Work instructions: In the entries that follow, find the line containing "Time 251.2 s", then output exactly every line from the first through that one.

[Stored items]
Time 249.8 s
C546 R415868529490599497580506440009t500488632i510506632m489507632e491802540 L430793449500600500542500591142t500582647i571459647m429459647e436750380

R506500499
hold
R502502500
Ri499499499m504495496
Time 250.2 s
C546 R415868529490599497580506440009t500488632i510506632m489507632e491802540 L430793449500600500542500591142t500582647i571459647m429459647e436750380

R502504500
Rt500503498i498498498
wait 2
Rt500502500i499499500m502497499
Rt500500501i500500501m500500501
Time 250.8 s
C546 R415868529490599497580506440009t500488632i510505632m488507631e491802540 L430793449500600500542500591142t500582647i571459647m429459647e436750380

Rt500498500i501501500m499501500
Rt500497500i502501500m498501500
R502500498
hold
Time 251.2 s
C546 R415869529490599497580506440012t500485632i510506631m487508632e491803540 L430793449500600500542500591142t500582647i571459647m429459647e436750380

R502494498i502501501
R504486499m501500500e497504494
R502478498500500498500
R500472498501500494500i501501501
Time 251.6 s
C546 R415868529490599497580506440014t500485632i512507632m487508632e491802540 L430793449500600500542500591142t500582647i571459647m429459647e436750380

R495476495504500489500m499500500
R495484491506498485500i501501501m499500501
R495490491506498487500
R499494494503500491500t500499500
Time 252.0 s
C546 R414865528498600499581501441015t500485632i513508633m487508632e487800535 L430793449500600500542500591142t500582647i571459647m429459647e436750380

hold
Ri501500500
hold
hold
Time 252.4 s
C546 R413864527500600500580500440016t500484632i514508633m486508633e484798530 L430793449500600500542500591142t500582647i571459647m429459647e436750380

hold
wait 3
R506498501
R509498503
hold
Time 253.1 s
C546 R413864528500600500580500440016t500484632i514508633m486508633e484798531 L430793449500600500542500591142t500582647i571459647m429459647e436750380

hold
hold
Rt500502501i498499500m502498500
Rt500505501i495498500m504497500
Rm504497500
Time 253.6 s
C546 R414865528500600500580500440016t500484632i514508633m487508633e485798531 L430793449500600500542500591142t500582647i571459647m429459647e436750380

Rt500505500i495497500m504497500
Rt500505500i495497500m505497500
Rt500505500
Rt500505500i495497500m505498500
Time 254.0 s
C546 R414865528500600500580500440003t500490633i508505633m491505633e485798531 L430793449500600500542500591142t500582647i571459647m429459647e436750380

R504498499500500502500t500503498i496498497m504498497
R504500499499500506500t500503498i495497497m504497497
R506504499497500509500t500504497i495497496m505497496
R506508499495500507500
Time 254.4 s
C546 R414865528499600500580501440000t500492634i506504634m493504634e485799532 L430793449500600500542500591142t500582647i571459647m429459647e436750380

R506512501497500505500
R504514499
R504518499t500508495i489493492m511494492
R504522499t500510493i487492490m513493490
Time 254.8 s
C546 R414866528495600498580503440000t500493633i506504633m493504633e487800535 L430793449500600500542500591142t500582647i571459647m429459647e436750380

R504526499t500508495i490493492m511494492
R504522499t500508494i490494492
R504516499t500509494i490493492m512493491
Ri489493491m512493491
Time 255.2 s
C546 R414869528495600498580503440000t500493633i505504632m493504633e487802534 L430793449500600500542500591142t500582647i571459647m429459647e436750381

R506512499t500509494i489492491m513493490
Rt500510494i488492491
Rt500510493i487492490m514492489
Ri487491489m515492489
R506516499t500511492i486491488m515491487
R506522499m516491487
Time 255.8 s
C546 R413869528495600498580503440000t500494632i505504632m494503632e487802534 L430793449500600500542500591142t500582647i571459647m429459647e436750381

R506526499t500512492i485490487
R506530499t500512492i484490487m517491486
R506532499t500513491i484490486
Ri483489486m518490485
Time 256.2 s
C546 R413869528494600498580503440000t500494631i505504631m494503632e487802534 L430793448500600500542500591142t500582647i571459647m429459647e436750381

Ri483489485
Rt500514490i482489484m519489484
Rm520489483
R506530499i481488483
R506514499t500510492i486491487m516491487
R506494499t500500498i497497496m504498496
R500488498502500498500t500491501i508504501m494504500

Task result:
Time 249.8 s
C546 R415868529490599497580506440009t500488632i510506632m489507632e491802540 L430793449500600500542500591142t500582647i571459647m429459647e436750380

R506500499
hold
R502502500
Ri499499499m504495496
Time 250.2 s
C546 R415868529490599497580506440009t500488632i510506632m489507632e491802540 L430793449500600500542500591142t500582647i571459647m429459647e436750380

R502504500
Rt500503498i498498498
wait 2
Rt500502500i499499500m502497499
Rt500500501i500500501m500500501
Time 250.8 s
C546 R415868529490599497580506440009t500488632i510505632m488507631e491802540 L430793449500600500542500591142t500582647i571459647m429459647e436750380

Rt500498500i501501500m499501500
Rt500497500i502501500m498501500
R502500498
hold
Time 251.2 s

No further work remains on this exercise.